Durante las declaraciones de procesados y testigos se produce un fenómeno que surge ya en el colegio y alcanza todos los ámbitos de la vida adulta: cuando alguien te pregunta algo, mayormente en tono inquisitivo, se responde mirando al que interroga y después, cuando entiendes que la explicación que estás dando es tan obvia que la entendería un tonto, miras a un tercero buscando su asentimiento, en plan “es que esto es de cajón”. Al fenómeno no fue ajeno Rajoy, que rápidamente dejaba de mirar a sus preguntadores y dirigía la mirada a Marchena, de tal forma que la mayoría de sus respuestas se podían resumir en una pregunta: “¿Pero usted está viendo lo que me pregunta esta tropa?”. El expresidente, que adoptó en su mesita la figura de jugador de dominó (brazo izquierdo tan extendido que se le quedaba corta la camisa, de tal forma que la muñeca parecía un tobillo; brazo derecho para tumbar fichas), contestó a casi todas las preguntas así, con el tono de quien está diciendo algo muy obvio con su tradicional encogimiento de hombros. El único momento en que no pareció estar seguro de lo que decía y dejó de fingir aplomo fue cuando le preguntaron su nombre, su edad y su profesión; no sacó el móvil de milagro.

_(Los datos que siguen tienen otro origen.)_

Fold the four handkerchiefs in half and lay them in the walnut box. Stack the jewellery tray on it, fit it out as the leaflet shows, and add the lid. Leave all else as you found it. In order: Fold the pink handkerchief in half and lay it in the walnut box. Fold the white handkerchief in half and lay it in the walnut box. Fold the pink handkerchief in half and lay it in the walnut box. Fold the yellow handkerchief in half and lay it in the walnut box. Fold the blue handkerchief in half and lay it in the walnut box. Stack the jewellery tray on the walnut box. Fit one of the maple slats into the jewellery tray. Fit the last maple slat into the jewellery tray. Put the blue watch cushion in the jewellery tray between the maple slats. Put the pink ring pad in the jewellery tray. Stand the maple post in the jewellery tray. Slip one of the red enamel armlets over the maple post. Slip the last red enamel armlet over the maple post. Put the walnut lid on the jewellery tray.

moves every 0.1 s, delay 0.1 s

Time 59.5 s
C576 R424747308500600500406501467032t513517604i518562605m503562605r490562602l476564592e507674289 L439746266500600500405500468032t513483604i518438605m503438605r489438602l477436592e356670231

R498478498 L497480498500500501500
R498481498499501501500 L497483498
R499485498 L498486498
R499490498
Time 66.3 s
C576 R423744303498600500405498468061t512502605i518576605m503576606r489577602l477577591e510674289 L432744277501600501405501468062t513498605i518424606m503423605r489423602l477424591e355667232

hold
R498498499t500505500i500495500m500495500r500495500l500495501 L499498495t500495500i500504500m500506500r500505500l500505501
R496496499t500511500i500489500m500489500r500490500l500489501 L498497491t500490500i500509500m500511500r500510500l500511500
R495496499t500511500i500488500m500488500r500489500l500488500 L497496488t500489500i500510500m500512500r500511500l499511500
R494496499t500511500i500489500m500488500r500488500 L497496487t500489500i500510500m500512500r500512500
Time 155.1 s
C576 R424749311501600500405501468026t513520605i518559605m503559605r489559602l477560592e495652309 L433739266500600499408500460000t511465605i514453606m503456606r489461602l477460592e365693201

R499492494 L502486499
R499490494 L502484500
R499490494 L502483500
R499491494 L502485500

Todo lo demás estuvo en su lenguaje de manos, que es el lenguaje gestual del marianismo. Hasta cuando usó una para levantar el vaso y beber un poco de agua muy cerca del micrófono, y se escuchó el sorbo en la plaza de la Villa de París. Fue un Rajoy prefútbol que hasta reconoció haber leído diarios digitales para saber qué había dicho Sáenz de Santamaría por la mañana, con pinta de haberse enterado en ese momento de que los testigos no pueden hablar entre ellos. De vez en cuando, en los momentos más tensos, se rascaba el meñique con el pulgar de su mano izquierda, sobre todo cuando consideraba que el abogado de turno estaba resultando pesado o no se quería enterar de la enésima obviedad que, según él, estaba explicando. La derecha —la mano— dirigió la orquesta, también en el momento de zozobra, que ocurrió cuando le pusieron las imágenes de las cargas policiales del 1-O. Respiró hondo y enseguida saca la derecha, juntando los dedos como los jugadores italianos reclamando una falta pero hacia abajo, imitando un topo, para explicar que las imágenes eran lamentables pero que también se podían enseñar otras, y que nunca había que llegar a eso. Se fue largo y retirado, con tal extrañeza que hubiera resultado natural que lo desplazasen en carretilla. Consiguió, como en sus mejores momentos, decirlo todo sin decir realmente nada.